The Republic of Malawi in south-east Africa is a country formerly known as Nyasaland. Bordered by Zambia, Tanzania and Mozambique it is 45,560 sq mi with a population of nearly 14 million people.

First colonised by migrating tribes of Bantu in the 10th century, Malawi has a long and interesting past. British colonies took to the area in 1891, and in 1953 it became part of the semi-independent Central African Federation. This was dissolved 10 years later and Malawi gained independence, and its current name, in 1964. Malawi now has its first female president Joyce Banda, who leads the democratic, multi-party government, and has a small military force of army, navy and air personnel. The country’s modern policy is pro-Western and representatives stand for Malawi in many international organisations.

Early history

The area that is now Malawi was home to a small population of hunter-gatherers before the Bantu peoples emigrated there around the 10th century. By 1500 these tribes established a large kingdom, but soon after the turn of the nest century native tribesman began to encounter Portuguese traders and military personnel and were trading and making allegiances with them. By 1700 the empire was broken up into individual tribes.

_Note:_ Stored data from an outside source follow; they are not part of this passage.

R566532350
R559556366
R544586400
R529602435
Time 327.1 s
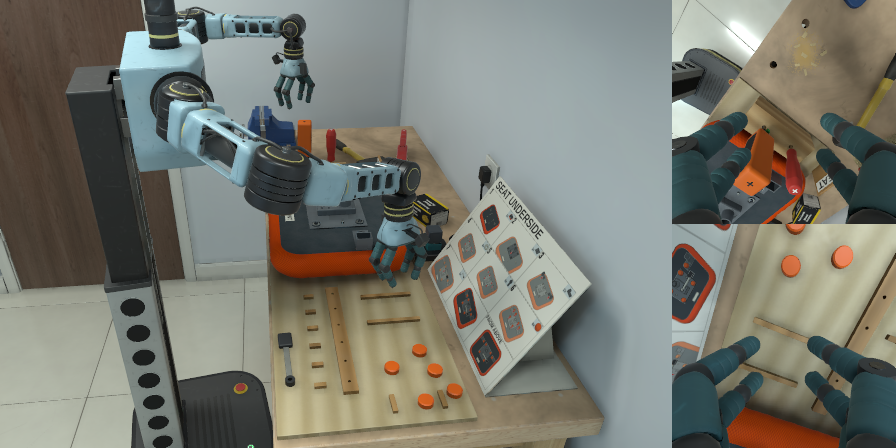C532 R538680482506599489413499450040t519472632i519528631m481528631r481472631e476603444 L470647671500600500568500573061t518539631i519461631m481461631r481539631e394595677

Medical missionary and explorer David Livingstone reached Lake Malawi in 1859 and identified one area as suitable for a European settlement. Several religious missions were established in the region and in 1889 a British protectorate was proclaimed over the Shire Highlands, south of the lake. In 1907 the protectorate was re-named Nyasaland and it retained this until the end of British rule.

The Nyasaland African Congress was formed in 1944, and a few years later the country was lined with Northern and Southern Rhodesia in the Central African Federation. This lasted until 1963 and Nyasaland became an independent country under the name Malawi a year later.

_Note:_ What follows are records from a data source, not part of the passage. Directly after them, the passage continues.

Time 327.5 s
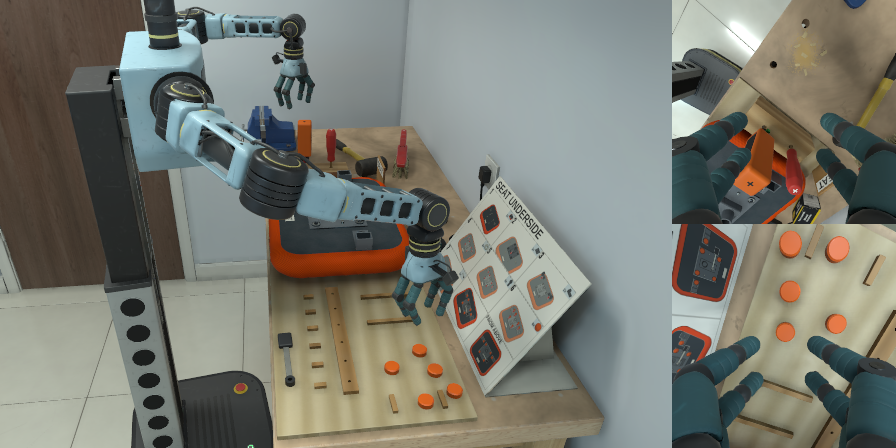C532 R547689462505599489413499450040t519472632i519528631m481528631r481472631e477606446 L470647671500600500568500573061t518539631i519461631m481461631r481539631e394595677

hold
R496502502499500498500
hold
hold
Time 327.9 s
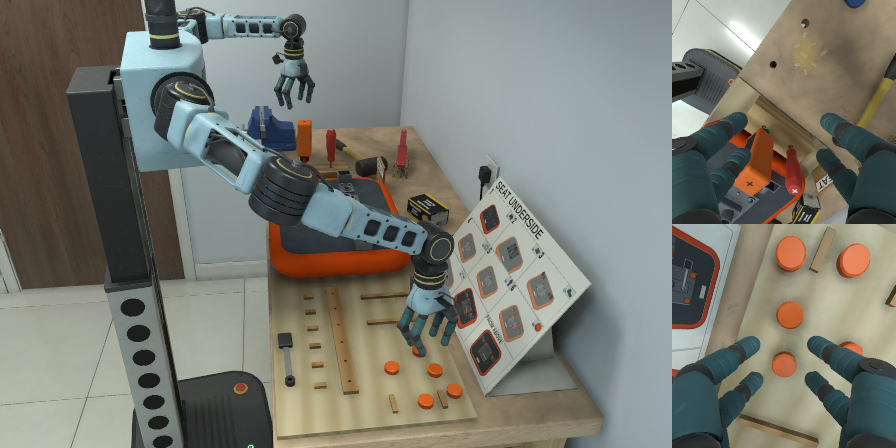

The Malawi Congress Party had gained a majority in elections in 1961 and Hastings Kamuzu Banda became Prime Minister in 1963. With a new constitution, the country become a single-party state under MCP rule in 1966, and four years later Banda declared himself president for life. He held a firm rule for three decades but the country’s economy, agriculture and industrial development progressed impressively.

A referendum in 1993 saw the people of Malawi vote for a multi-party democracy. Life presidency was abolished and a new constitution formed. Bakili Muluzi became president, followed by Dr Bingu wa Mutharika. Vice president Joyce Banda is now head of state following Mutharika’s death from a heart attack in 2012.

Environment, economy and health

Malawi is one of the world’s least developed countries with an economy based on agriculture. The government relies heavily on outside aid, which has fallen over the past 12 years, leaving it facing huge challenges in building and expanding, improving health care and achieving financial independence.

The people of Malawi face a low life expectancy and infant mortality rates are high. There is also a high prevalence of HIV/AIDS. The population is diverse, with natives, Asian and European people speaking different languages and practising different religions.